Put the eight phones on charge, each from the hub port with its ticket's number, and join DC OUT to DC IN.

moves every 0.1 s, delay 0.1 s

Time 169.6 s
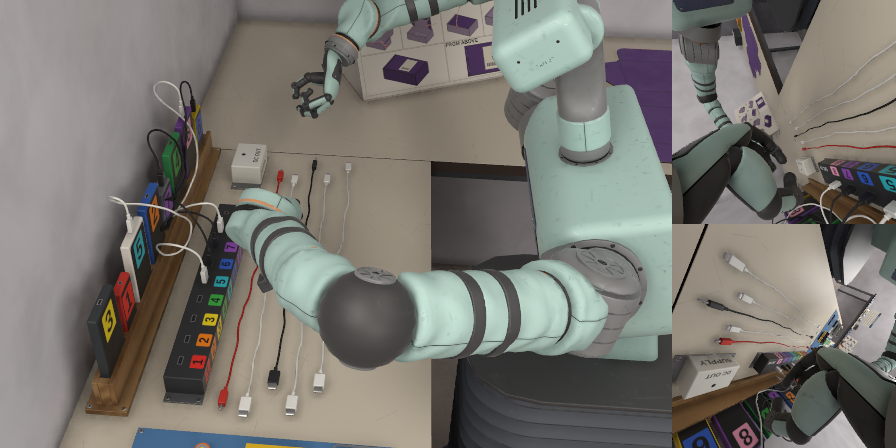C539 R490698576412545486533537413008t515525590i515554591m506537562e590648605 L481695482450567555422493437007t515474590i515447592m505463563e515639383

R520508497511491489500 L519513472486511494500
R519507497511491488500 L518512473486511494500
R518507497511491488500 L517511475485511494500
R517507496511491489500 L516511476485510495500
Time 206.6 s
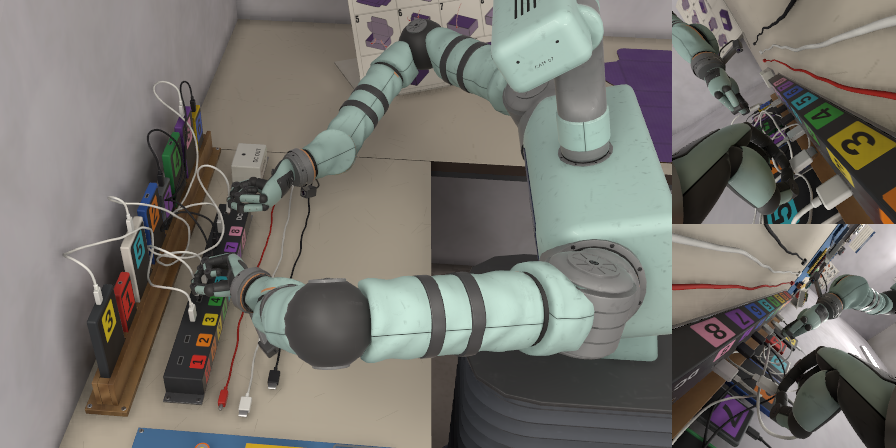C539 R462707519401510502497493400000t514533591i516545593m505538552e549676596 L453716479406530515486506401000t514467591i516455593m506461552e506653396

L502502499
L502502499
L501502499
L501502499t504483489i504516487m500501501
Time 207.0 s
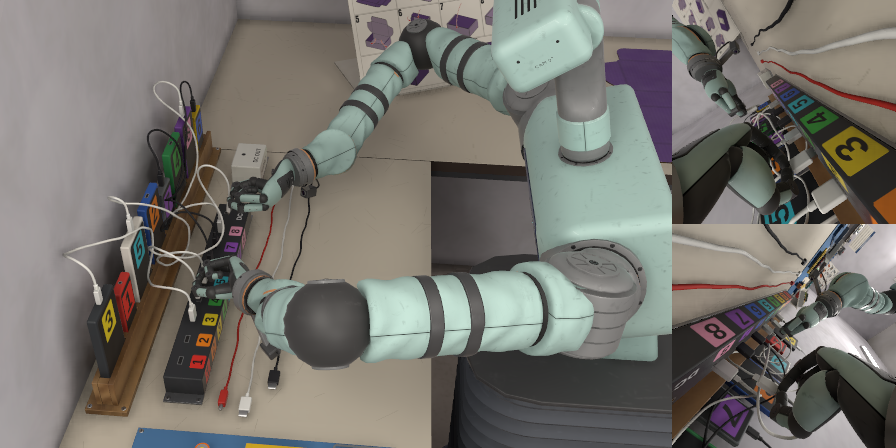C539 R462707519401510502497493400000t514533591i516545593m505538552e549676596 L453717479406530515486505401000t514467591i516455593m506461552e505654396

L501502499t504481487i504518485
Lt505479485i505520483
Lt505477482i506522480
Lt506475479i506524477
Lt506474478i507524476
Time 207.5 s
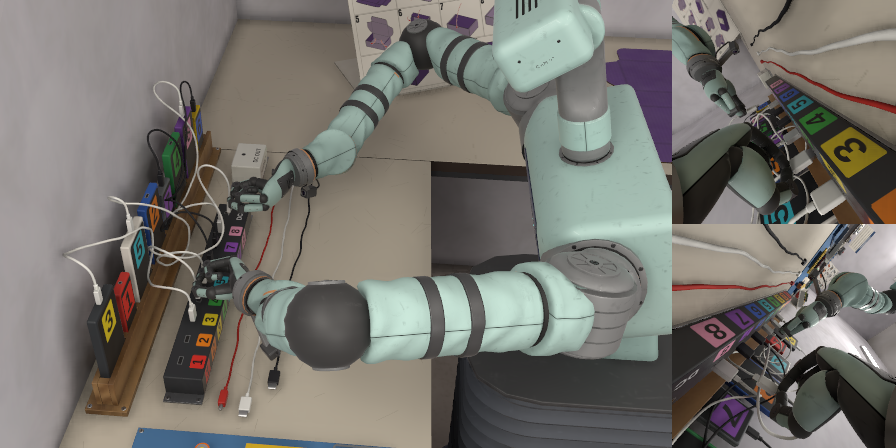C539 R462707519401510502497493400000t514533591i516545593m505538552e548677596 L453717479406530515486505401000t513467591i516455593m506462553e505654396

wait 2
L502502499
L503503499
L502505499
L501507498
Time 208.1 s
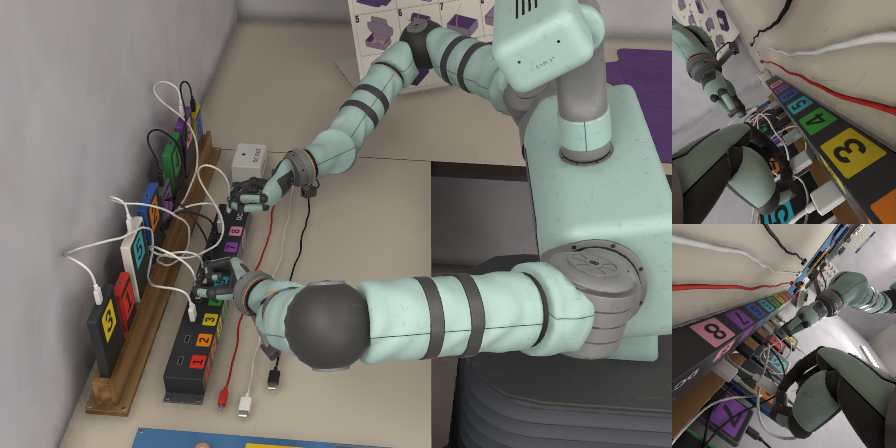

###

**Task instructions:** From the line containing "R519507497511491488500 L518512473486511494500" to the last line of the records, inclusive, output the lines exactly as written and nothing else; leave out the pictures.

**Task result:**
R519507497511491488500 L518512473486511494500
R518507497511491488500 L517511475485511494500
R517507496511491489500 L516511476485510495500
Time 206.6 s
C539 R462707519401510502497493400000t514533591i516545593m505538552e549676596 L453716479406530515486506401000t514467591i516455593m506461552e506653396

L502502499
L502502499
L501502499
L501502499t504483489i504516487m500501501
Time 207.0 s
C539 R462707519401510502497493400000t514533591i516545593m505538552e549676596 L453717479406530515486505401000t514467591i516455593m506461552e505654396

L501502499t504481487i504518485
Lt505479485i505520483
Lt505477482i506522480
Lt506475479i506524477
Lt506474478i507524476
Time 207.5 s
C539 R462707519401510502497493400000t514533591i516545593m505538552e548677596 L453717479406530515486505401000t513467591i516455593m506462553e505654396

wait 2
L502502499
L503503499
L502505499
L501507498
Time 208.1 s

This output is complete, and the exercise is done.